Saudi handout won't fuel inflation: central banker | Alrroya

Saudi handout won't fuel inflation: central banker

Friday, 25 March 2011  at  09:20, Reuters,Doha

Saudi handout won't fuel inflation: central banker
The Saudi king's $130 billion in handouts to boost wages, create jobs and build houses are not likely to exacerbate inflation, the country's central bank governor said on Thursday. Worried by spreading unrest across the Gulf region, the government plans to spend nearly 30 per cent of its annual economic output to ease social tensions in the kingdom, where over 10 per cent of locals are out of work.

"I doubt that the measures will boost inflation," Central Bank Governor Muhammad al-Jasser said on the sidelines of a meeting of regional central bankers and bank executives. "The extra spending may not go into extra food demand because people are already consuming what they need."

"But most of the spending is really to increase the supply of housing. Even if there is a little uptick in the beginning, it will definitely peter out and start to decline later on because of huge spending on housing creation," he said.

Saudi annual inflation slowed to a 10-month low of 4.9 per cent in February, with growth in housing and transport costs subsiding, though analysts said the slowdown was temporary due to robust global food prices and crude above $100 per barrel.

"It would be very difficult to imagine that there wouldn't be some inflationary impacts," said Gabriel Sterne, senior economist at London-based Exotix.

"I would have thought that if there was a building boom plus injecting money into the economy and domestic pockets that would almost inevitably add inflationary pressures," he said.

Protests against autocratic regimes and economic hardships have shaken the Arab world, challenging rulers of Bahrain and Oman and also Yemen's president. The turmoil has raised debt insurance costs across the Gulf and weighed on stocks.

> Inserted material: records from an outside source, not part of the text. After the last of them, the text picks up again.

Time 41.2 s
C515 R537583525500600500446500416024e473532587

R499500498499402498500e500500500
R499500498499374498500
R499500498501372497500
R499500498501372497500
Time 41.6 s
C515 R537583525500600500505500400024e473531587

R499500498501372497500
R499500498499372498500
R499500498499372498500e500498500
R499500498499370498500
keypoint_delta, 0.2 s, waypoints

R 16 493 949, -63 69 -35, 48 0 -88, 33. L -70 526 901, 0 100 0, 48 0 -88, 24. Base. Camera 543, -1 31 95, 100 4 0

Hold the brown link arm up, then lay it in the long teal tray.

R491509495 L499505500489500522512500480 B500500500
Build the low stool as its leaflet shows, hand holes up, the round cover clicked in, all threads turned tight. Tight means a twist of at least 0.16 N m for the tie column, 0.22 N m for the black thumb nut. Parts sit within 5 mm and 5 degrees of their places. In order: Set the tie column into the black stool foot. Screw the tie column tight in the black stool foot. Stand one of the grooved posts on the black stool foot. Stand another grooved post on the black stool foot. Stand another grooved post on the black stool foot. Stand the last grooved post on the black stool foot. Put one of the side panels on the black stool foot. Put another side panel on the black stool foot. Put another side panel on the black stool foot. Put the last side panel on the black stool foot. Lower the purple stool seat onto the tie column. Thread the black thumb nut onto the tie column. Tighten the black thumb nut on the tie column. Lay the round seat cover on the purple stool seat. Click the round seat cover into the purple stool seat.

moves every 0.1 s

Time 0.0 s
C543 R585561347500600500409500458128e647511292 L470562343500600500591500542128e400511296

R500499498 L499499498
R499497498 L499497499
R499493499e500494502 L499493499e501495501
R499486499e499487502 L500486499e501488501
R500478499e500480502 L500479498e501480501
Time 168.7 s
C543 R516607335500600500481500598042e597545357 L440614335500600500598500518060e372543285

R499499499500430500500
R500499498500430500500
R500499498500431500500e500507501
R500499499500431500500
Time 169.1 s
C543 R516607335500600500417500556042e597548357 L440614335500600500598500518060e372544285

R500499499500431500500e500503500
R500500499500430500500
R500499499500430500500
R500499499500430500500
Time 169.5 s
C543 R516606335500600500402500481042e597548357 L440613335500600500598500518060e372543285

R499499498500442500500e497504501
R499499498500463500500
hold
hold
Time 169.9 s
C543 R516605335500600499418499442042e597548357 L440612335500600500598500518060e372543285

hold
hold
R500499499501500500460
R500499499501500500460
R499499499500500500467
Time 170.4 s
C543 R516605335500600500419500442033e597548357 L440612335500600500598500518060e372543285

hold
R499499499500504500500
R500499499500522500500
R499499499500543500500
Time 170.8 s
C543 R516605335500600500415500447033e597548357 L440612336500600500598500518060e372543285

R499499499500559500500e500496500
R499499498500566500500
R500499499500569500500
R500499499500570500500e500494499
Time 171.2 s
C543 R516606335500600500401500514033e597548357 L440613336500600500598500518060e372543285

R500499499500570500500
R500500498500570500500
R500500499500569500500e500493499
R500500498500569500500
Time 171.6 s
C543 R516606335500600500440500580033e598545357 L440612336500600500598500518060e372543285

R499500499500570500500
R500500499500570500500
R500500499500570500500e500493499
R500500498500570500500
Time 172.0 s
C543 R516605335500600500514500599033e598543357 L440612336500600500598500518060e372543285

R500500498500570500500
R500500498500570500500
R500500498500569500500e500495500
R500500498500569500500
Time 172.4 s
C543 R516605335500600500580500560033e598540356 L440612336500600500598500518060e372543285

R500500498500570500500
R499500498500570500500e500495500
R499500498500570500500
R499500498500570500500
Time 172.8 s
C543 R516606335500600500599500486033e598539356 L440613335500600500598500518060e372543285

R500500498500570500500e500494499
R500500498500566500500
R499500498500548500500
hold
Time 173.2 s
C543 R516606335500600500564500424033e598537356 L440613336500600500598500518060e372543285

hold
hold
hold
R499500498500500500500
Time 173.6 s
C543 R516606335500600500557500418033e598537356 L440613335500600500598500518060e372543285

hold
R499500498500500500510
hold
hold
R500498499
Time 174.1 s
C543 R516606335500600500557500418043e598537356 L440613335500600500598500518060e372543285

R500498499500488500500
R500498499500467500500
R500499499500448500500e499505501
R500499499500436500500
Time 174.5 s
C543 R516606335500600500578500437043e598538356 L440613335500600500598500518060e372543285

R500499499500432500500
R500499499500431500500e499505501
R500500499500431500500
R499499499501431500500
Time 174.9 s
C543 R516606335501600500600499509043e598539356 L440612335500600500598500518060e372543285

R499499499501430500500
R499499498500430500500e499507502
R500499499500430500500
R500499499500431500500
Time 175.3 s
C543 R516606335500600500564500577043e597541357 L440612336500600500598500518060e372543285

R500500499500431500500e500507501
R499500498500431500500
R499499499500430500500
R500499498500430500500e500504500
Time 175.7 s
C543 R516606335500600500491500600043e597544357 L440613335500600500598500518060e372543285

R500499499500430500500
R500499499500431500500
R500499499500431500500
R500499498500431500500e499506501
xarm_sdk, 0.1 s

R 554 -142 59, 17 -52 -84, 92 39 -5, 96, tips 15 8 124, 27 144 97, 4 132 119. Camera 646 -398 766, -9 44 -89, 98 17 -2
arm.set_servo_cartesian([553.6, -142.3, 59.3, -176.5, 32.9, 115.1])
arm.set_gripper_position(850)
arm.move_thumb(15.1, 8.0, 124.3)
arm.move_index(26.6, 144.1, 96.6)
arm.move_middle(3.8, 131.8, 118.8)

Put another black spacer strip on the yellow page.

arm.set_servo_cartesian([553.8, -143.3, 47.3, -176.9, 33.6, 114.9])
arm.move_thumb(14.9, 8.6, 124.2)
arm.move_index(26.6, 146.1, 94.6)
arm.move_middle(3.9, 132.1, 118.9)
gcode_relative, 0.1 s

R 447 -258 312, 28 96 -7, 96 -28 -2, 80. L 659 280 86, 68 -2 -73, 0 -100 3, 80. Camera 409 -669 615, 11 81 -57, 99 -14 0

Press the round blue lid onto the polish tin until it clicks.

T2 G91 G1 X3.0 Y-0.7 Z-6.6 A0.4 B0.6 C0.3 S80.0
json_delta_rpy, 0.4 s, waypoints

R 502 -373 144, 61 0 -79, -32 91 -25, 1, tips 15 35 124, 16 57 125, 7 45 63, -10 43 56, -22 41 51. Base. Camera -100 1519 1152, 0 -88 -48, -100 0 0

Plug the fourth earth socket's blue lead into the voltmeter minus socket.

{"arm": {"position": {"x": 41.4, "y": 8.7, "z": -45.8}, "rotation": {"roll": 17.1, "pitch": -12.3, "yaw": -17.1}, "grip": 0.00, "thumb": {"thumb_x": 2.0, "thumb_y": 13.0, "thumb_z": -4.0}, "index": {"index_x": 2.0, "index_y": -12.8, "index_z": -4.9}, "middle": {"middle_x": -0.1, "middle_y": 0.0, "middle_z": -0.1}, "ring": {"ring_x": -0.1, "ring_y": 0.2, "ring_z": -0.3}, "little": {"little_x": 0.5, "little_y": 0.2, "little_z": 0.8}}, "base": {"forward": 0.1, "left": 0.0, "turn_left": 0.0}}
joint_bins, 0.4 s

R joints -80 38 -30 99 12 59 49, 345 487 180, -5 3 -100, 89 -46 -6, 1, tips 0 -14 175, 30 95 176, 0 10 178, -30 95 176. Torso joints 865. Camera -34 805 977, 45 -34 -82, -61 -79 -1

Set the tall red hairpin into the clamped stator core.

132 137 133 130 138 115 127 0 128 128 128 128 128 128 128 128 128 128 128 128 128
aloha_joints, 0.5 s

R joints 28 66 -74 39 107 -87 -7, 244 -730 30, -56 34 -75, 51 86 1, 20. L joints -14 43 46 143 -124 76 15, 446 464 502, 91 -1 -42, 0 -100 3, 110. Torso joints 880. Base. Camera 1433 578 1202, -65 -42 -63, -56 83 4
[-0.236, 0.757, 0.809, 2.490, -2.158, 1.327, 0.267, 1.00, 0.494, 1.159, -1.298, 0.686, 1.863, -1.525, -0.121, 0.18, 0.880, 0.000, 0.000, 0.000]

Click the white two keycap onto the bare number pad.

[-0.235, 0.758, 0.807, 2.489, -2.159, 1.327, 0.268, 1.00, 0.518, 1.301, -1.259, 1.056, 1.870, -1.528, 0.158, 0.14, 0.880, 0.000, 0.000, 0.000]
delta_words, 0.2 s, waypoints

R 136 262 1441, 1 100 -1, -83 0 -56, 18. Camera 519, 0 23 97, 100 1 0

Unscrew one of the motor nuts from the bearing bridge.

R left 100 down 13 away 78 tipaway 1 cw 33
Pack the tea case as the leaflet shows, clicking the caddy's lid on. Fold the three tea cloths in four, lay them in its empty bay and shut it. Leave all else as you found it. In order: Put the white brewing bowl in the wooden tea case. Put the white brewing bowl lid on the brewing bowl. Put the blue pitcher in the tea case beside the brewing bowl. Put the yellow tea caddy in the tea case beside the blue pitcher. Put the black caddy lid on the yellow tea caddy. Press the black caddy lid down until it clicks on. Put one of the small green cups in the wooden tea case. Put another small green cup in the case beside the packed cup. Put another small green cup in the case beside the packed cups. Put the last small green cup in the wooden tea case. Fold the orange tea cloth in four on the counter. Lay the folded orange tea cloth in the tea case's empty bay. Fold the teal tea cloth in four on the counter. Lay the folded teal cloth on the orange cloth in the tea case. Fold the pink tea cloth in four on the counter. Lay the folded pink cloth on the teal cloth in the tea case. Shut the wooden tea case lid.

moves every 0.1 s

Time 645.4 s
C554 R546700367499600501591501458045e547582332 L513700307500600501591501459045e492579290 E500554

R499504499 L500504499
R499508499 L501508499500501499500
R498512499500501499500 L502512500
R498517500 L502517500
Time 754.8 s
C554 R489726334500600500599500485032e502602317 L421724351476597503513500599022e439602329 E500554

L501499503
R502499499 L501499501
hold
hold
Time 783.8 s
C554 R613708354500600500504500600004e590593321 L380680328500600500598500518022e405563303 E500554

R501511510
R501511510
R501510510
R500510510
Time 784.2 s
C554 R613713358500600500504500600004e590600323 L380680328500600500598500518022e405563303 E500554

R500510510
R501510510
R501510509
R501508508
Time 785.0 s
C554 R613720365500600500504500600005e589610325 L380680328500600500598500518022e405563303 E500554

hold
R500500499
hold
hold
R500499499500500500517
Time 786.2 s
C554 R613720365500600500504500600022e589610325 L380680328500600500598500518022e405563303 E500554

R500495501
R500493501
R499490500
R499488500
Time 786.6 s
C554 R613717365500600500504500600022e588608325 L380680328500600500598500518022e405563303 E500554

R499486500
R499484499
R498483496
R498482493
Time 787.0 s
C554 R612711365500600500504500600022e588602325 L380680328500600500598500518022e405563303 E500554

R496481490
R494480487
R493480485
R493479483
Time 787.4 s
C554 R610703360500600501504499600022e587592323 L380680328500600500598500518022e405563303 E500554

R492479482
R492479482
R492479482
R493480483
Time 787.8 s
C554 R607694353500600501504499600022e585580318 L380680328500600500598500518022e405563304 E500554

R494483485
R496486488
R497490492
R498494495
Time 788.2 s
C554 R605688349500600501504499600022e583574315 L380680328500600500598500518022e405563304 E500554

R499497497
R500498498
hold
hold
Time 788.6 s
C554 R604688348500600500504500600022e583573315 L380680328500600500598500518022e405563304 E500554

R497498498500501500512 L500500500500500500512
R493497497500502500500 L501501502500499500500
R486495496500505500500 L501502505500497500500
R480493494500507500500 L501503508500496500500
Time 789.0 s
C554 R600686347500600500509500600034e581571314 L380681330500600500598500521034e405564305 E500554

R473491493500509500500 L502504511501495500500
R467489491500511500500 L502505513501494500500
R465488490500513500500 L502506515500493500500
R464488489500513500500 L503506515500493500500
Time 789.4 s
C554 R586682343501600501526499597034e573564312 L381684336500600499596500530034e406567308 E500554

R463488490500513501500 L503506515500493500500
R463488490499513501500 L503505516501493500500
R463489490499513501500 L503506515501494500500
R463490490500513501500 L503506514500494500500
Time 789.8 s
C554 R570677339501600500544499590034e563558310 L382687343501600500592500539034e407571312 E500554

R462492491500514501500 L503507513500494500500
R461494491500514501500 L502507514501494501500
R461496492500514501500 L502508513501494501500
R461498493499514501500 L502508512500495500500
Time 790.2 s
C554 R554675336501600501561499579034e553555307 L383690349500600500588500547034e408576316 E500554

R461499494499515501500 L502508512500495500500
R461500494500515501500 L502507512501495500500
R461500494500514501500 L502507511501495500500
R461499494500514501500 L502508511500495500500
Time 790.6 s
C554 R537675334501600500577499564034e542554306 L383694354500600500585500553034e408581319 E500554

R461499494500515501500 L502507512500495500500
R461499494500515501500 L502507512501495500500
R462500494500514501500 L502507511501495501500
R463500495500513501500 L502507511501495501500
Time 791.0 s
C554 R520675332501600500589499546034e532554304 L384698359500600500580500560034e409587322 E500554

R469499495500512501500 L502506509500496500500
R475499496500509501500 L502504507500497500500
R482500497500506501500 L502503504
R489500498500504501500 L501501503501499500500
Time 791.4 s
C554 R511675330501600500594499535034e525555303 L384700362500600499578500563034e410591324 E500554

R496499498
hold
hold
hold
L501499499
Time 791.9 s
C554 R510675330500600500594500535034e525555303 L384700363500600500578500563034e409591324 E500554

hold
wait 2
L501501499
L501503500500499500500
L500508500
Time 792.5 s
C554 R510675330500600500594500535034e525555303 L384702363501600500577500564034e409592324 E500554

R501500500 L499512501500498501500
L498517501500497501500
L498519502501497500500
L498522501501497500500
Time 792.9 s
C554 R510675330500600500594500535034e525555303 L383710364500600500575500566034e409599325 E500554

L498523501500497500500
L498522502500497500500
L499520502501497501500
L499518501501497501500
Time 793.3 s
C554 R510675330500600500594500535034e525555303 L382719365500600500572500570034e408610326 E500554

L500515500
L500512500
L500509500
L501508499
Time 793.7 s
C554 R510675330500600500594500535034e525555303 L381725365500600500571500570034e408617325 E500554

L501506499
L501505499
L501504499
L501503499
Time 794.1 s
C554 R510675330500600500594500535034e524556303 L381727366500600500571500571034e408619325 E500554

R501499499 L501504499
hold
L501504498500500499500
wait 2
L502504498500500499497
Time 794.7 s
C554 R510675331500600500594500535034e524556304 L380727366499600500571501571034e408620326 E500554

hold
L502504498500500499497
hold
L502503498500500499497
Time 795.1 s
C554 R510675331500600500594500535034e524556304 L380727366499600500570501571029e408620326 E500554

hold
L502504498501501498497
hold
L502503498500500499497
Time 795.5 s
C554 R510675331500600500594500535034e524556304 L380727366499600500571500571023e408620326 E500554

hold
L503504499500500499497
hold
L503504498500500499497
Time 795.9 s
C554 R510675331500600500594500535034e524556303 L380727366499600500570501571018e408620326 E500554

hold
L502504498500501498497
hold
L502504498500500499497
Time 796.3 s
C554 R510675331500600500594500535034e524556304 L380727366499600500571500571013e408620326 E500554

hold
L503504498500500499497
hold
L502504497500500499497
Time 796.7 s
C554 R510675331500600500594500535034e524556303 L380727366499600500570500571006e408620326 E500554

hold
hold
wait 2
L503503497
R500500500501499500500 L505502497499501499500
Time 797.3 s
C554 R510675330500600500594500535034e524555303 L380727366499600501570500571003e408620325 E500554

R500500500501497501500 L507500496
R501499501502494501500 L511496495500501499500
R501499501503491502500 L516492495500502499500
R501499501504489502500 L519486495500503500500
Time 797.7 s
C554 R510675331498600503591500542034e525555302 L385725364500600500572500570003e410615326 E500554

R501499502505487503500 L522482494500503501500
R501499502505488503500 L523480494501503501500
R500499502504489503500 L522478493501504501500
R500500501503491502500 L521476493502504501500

Officials meeting in Qatar told reporters that there were no significant shifts in economic conditions or movements of money, such as in Oman where public unrest has also flared up.

Asked whether the kingdom plans any sovereign bond issues this year, Jasser said: "We don't need to raise any funds."

The Saudi finance minister said last month after the king's initial $37bn worth of social spending was announced that the world's top crude exporter would tap into its large foreign asset reserves, which stood at record $445bn in January.

Jasser's Omani counterpart Hamood Sangour al-Zadjali also said at the same conference in Qatar that the sultanate - hit by a wave of protests and strikes - had no plans to issue sovereign debt.

Non-Opec Oman, which usually favours only small issues of development bonds, is expected to get $10bn from wealthier fellow Gulf oil exporters over the next 10 years to defuse tensions through housing upgrades, the same amount as Bahrain.

"No, no plans," he said but declined to comment how the aid package would be spent and what the contributions were.

Asked whether he expected any capital outflows due to the turmoil and what was his expectation of 2011 economic growth, he told Reuters: "No, we have not seen any signs of capital outflow. It's normal."

"It (growth forecast) is about five to six per cent. Things are in a good shape," he said.

Analysts polled by Reuters in March recently trimmed Oman's growth outlook for 2011 to 4.1 per cent from 4.6 per cent. The unrest forced its sultan to raise wages, social benefits and reshuffle the cabinet.